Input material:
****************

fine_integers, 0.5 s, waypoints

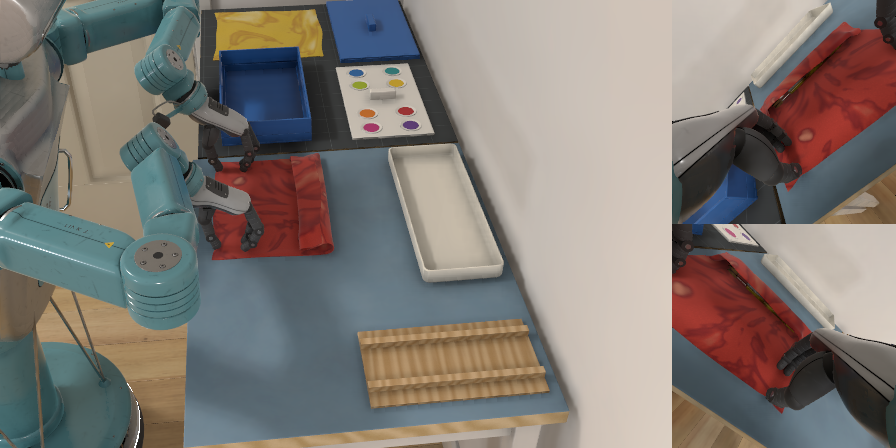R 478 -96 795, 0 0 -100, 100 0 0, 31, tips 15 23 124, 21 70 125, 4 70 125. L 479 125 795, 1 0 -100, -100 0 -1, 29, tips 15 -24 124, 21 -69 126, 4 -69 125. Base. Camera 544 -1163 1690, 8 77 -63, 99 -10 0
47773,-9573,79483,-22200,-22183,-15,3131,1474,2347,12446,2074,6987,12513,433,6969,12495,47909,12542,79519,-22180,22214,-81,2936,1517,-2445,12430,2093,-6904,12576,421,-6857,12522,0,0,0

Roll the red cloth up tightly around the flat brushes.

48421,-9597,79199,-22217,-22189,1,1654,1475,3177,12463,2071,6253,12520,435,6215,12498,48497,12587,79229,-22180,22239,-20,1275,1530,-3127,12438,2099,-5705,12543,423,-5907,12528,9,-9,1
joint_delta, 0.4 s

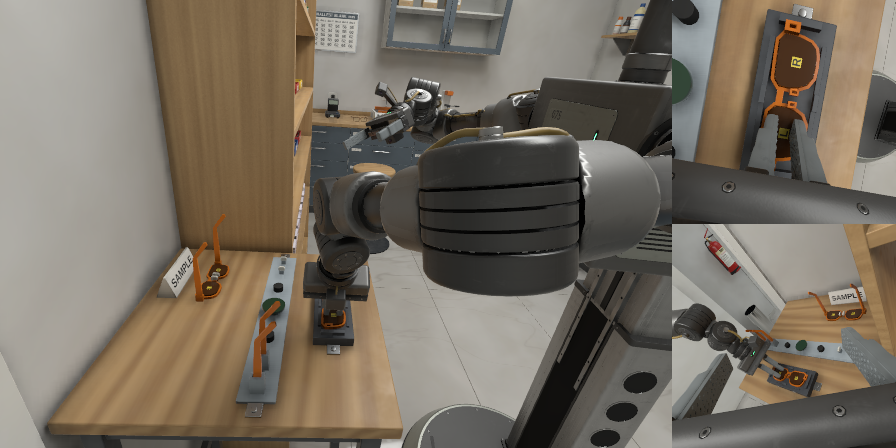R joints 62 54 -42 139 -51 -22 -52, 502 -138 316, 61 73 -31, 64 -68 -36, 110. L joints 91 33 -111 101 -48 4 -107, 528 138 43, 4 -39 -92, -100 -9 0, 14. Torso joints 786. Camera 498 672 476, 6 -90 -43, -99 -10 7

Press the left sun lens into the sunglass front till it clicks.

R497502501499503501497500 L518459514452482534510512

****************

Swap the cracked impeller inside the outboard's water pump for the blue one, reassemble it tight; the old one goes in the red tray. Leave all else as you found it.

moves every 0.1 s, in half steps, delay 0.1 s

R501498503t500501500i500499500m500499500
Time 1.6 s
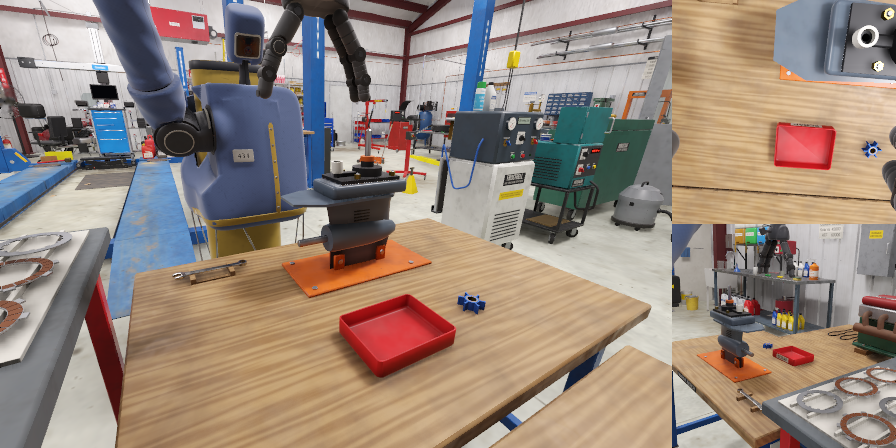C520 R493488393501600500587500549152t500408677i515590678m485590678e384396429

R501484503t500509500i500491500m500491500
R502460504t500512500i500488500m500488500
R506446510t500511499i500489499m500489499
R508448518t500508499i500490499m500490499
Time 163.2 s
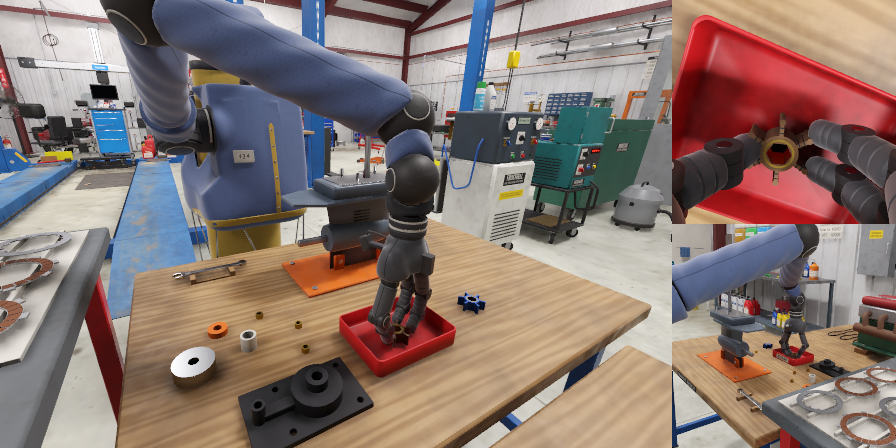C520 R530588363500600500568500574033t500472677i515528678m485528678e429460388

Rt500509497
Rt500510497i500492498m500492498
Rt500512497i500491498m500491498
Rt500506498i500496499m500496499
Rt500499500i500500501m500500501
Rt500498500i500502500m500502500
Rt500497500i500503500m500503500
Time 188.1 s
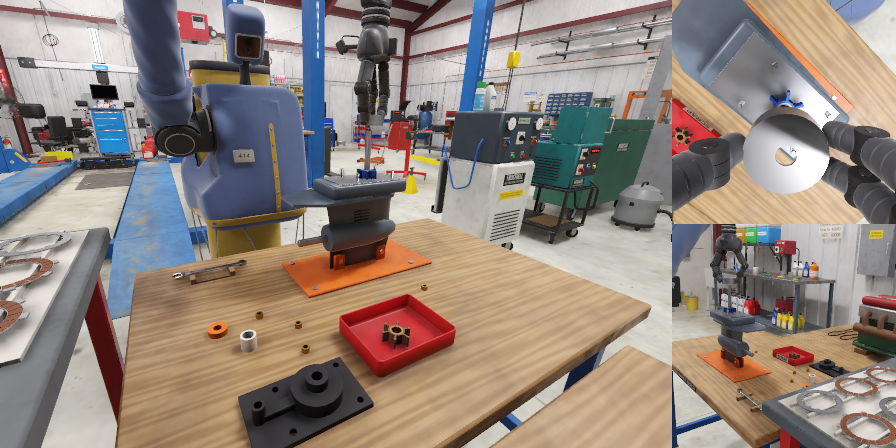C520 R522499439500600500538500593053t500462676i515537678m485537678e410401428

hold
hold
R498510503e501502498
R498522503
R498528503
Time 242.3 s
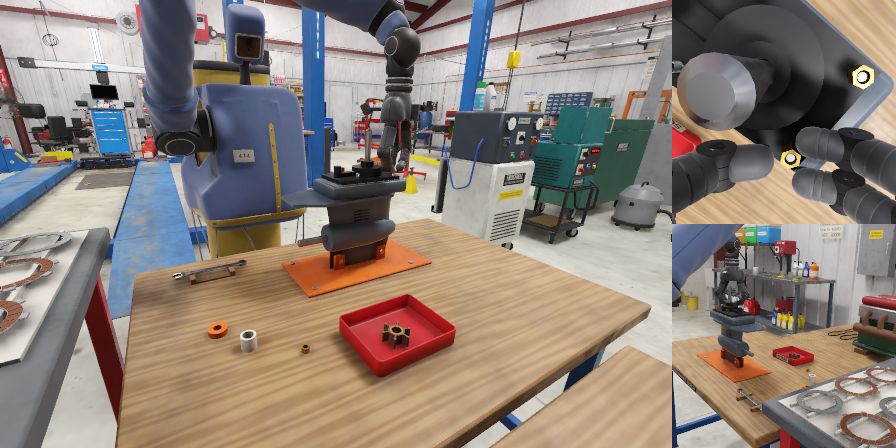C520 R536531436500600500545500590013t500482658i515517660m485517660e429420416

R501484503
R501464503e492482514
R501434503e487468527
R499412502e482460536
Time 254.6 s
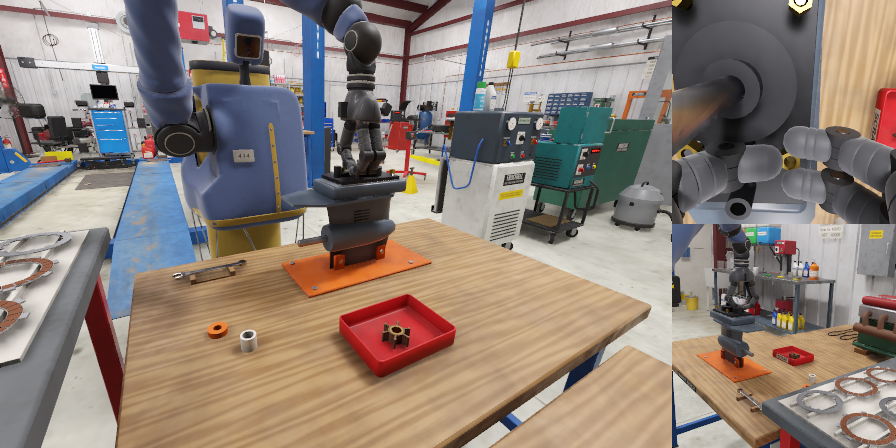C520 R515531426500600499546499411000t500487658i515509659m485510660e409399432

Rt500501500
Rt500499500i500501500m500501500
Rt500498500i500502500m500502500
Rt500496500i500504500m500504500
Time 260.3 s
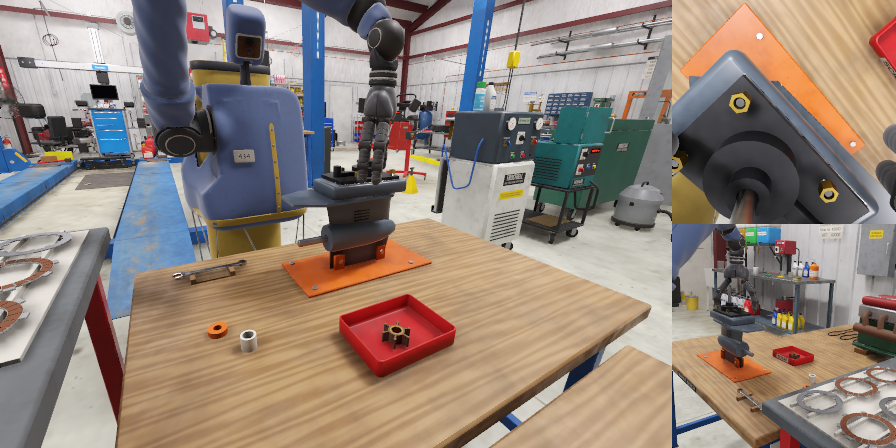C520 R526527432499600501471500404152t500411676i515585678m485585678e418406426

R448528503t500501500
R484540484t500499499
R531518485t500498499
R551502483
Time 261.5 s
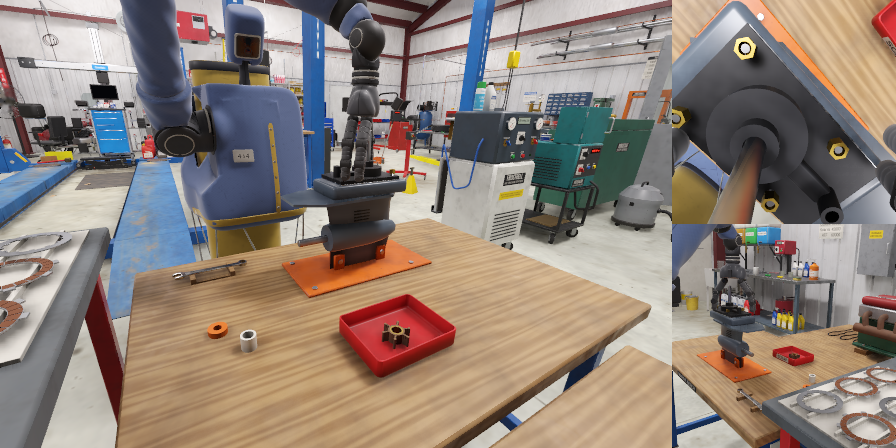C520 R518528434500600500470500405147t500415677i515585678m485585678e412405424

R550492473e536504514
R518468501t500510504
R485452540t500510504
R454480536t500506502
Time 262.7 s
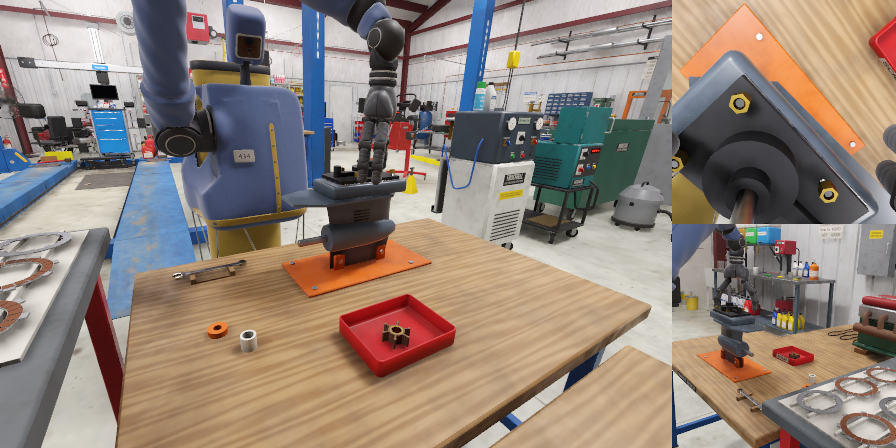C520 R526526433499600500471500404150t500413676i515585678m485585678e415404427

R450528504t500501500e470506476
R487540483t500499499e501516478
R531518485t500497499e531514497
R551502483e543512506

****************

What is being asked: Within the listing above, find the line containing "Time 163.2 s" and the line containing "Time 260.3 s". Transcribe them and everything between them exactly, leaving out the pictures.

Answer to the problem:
Time 163.2 s
C520 R530588363500600500568500574033t500472677i515528678m485528678e429460388

Rt500509497
Rt500510497i500492498m500492498
Rt500512497i500491498m500491498
Rt500506498i500496499m500496499
Rt500499500i500500501m500500501
Rt500498500i500502500m500502500
Rt500497500i500503500m500503500
Time 188.1 s
C520 R522499439500600500538500593053t500462676i515537678m485537678e410401428

hold
hold
R498510503e501502498
R498522503
R498528503
Time 242.3 s
C520 R536531436500600500545500590013t500482658i515517660m485517660e429420416

R501484503
R501464503e492482514
R501434503e487468527
R499412502e482460536
Time 254.6 s
C520 R515531426500600499546499411000t500487658i515509659m485510660e409399432

Rt500501500
Rt500499500i500501500m500501500
Rt500498500i500502500m500502500
Rt500496500i500504500m500504500
Time 260.3 s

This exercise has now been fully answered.